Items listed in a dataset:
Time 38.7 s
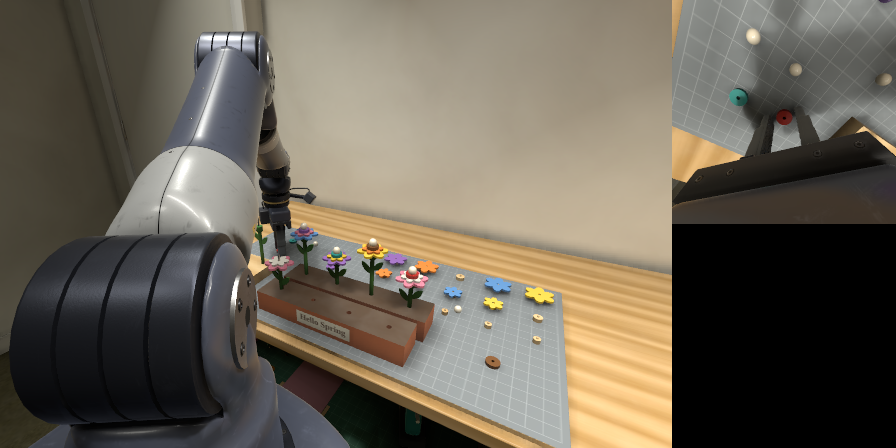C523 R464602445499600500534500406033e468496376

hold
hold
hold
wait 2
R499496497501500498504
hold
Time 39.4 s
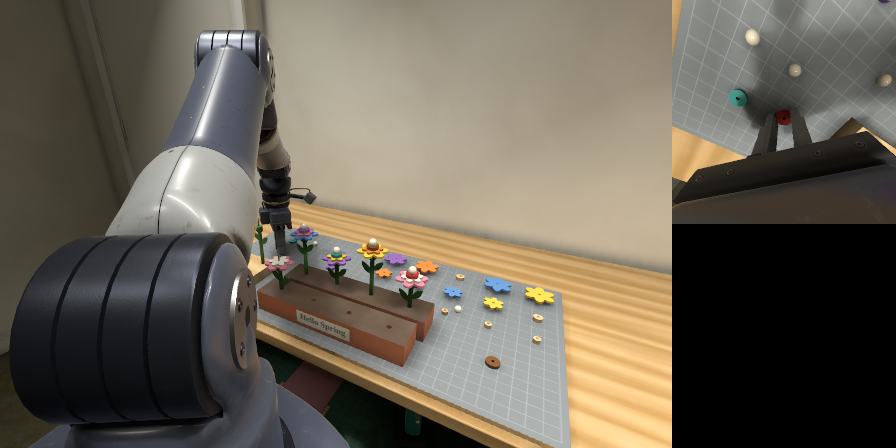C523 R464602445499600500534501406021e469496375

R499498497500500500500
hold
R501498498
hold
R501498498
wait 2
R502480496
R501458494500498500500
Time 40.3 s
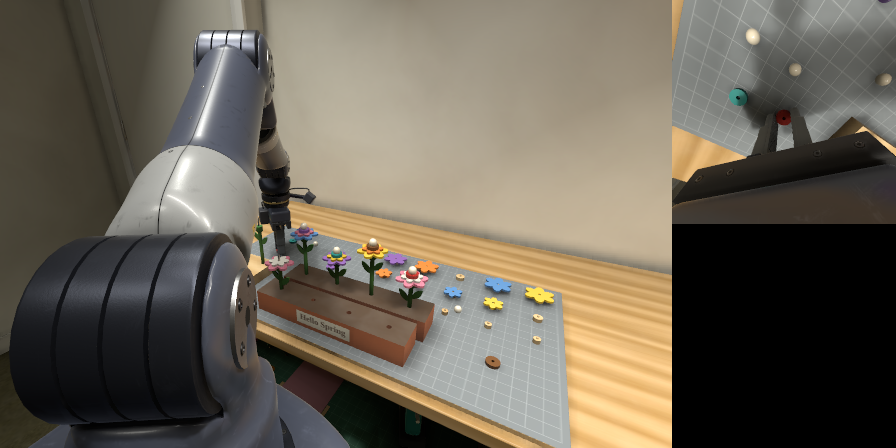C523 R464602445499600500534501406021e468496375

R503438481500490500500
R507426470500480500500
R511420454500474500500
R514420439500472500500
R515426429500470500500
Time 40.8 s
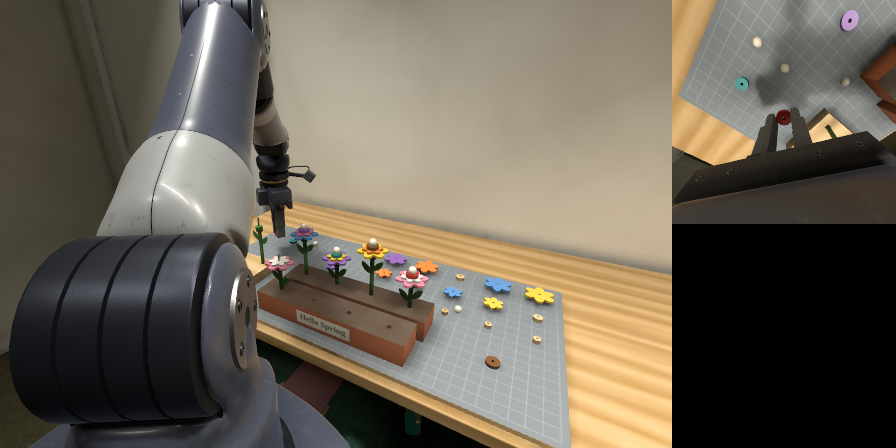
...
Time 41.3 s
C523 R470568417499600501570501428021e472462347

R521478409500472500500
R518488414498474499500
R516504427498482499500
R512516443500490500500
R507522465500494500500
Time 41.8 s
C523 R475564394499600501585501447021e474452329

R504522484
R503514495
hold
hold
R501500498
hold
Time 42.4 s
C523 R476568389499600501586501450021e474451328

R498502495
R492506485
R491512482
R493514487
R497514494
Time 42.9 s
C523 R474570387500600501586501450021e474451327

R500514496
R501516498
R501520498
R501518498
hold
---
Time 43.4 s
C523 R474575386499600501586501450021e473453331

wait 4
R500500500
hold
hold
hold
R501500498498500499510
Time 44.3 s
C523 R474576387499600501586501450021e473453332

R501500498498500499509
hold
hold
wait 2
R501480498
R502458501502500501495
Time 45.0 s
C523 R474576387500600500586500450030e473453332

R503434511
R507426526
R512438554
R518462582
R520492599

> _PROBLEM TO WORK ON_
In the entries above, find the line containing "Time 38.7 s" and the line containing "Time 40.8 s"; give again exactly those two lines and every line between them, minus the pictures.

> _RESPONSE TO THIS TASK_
Time 38.7 s
C523 R464602445499600500534500406033e468496376

hold
hold
hold
wait 2
R499496497501500498504
hold
Time 39.4 s
C523 R464602445499600500534501406021e469496375

R499498497500500500500
hold
R501498498
hold
R501498498
wait 2
R502480496
R501458494500498500500
Time 40.3 s
C523 R464602445499600500534501406021e468496375

R503438481500490500500
R507426470500480500500
R511420454500474500500
R514420439500472500500
R515426429500470500500
Time 40.8 s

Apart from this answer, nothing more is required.